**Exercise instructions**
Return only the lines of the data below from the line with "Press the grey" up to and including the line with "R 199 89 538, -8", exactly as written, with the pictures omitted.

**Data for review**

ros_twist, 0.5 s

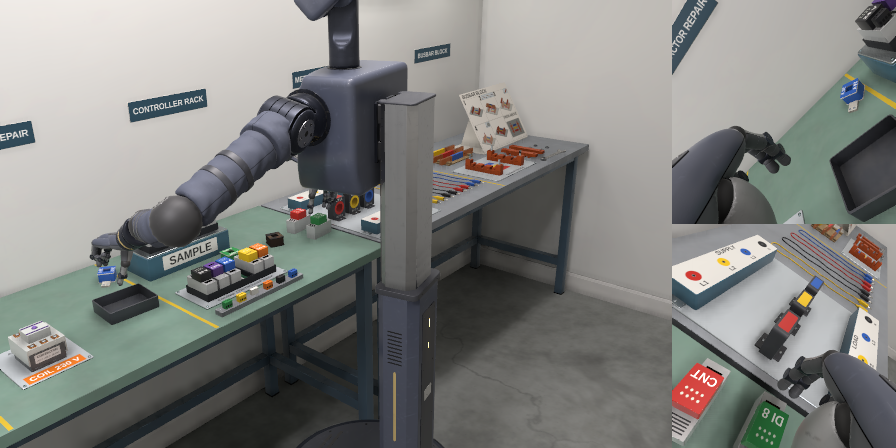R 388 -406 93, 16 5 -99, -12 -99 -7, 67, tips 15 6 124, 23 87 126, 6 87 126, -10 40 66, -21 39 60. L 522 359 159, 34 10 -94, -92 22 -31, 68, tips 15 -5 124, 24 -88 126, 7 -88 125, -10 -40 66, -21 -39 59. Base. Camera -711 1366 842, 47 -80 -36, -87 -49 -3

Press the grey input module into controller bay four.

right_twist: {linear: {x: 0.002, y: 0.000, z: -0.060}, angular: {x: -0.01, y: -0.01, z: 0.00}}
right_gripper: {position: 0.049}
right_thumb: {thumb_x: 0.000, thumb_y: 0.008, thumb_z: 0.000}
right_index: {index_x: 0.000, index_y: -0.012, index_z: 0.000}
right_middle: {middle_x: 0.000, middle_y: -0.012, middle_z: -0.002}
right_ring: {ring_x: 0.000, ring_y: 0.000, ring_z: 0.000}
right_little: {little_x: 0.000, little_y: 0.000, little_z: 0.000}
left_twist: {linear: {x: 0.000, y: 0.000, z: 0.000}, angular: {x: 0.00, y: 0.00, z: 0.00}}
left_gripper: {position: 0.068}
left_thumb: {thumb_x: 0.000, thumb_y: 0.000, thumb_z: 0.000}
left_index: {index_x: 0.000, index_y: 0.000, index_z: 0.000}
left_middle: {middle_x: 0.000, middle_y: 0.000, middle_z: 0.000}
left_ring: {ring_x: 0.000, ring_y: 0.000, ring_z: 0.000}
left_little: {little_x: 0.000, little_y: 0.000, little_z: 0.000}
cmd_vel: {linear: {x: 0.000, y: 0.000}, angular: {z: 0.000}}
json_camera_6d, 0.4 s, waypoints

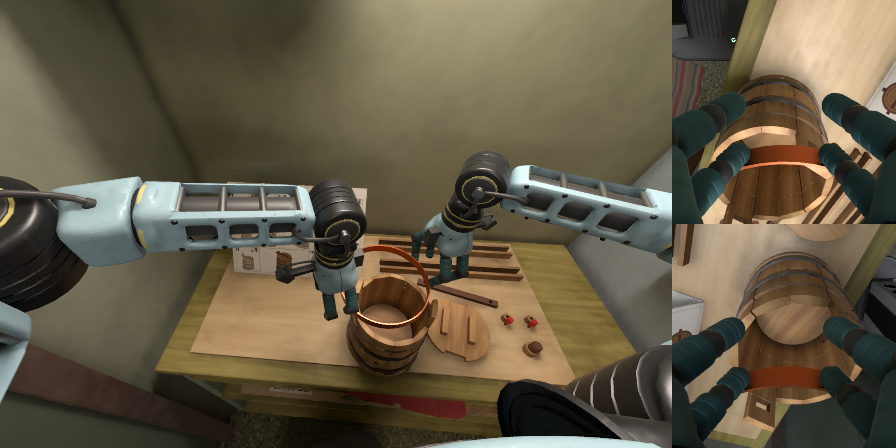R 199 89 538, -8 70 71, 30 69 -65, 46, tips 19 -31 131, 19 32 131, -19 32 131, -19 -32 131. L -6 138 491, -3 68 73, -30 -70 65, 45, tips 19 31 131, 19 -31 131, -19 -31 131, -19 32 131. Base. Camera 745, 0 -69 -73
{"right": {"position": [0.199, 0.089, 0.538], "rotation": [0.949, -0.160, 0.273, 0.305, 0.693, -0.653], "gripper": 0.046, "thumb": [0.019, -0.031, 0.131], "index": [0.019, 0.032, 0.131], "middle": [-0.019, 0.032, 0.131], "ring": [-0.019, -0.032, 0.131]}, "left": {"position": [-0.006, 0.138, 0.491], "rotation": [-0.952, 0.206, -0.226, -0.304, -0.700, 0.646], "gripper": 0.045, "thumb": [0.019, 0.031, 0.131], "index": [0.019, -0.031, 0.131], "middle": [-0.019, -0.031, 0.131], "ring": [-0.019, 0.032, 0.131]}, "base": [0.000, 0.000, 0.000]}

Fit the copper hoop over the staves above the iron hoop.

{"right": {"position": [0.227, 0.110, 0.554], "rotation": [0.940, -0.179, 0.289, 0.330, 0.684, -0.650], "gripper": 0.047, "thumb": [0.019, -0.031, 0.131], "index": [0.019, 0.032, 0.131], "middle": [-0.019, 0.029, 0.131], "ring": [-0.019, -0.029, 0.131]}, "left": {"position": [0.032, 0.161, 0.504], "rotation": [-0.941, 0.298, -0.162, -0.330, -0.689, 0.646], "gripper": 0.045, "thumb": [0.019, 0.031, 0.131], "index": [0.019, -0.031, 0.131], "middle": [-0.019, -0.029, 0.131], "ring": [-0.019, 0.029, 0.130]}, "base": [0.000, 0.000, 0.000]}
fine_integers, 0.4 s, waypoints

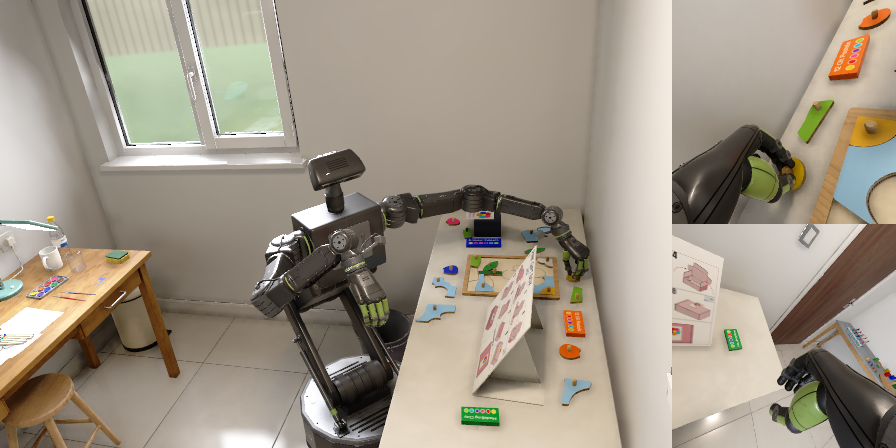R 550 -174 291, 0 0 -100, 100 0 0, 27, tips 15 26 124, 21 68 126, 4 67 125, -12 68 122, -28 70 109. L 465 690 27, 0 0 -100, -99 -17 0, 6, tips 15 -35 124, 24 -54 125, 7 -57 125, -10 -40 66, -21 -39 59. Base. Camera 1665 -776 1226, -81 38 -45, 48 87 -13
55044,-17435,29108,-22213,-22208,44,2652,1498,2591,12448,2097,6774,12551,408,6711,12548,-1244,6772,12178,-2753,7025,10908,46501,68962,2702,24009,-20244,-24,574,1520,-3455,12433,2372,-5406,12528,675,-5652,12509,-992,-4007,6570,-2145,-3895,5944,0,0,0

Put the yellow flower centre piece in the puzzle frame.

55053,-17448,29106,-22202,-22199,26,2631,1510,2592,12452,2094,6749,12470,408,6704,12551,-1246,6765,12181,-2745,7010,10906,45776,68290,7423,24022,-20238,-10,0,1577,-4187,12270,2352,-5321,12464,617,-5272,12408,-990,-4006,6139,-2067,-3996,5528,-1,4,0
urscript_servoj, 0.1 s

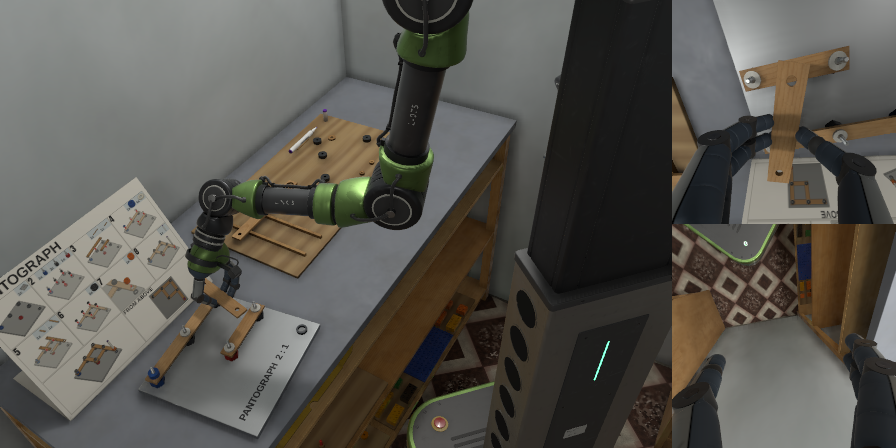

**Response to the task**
Press the grey input module into controller bay four.

right_twist: {linear: {x: 0.002, y: 0.000, z: -0.060}, angular: {x: -0.01, y: -0.01, z: 0.00}}
right_gripper: {position: 0.049}
right_thumb: {thumb_x: 0.000, thumb_y: 0.008, thumb_z: 0.000}
right_index: {index_x: 0.000, index_y: -0.012, index_z: 0.000}
right_middle: {middle_x: 0.000, middle_y: -0.012, middle_z: -0.002}
right_ring: {ring_x: 0.000, ring_y: 0.000, ring_z: 0.000}
right_little: {little_x: 0.000, little_y: 0.000, little_z: 0.000}
left_twist: {linear: {x: 0.000, y: 0.000, z: 0.000}, angular: {x: 0.00, y: 0.00, z: 0.00}}
left_gripper: {position: 0.068}
left_thumb: {thumb_x: 0.000, thumb_y: 0.000, thumb_z: 0.000}
left_index: {index_x: 0.000, index_y: 0.000, index_z: 0.000}
left_middle: {middle_x: 0.000, middle_y: 0.000, middle_z: 0.000}
left_ring: {ring_x: 0.000, ring_y: 0.000, ring_z: 0.000}
left_little: {little_x: 0.000, little_y: 0.000, little_z: 0.000}
cmd_vel: {linear: {x: 0.000, y: 0.000}, angular: {z: 0.000}}
json_camera_6d, 0.4 s, waypoints

R 199 89 538, -8 70 71, 30 69 -65, 46, tips 19 -31 131, 19 32 131, -19 32 131, -19 -32 131. L -6 138 491, -3 68 73, -30 -70 65, 45, tips 19 31 131, 19 -31 131, -19 -31 131, -19 32 131. Base. Camera 745, 0 -69 -73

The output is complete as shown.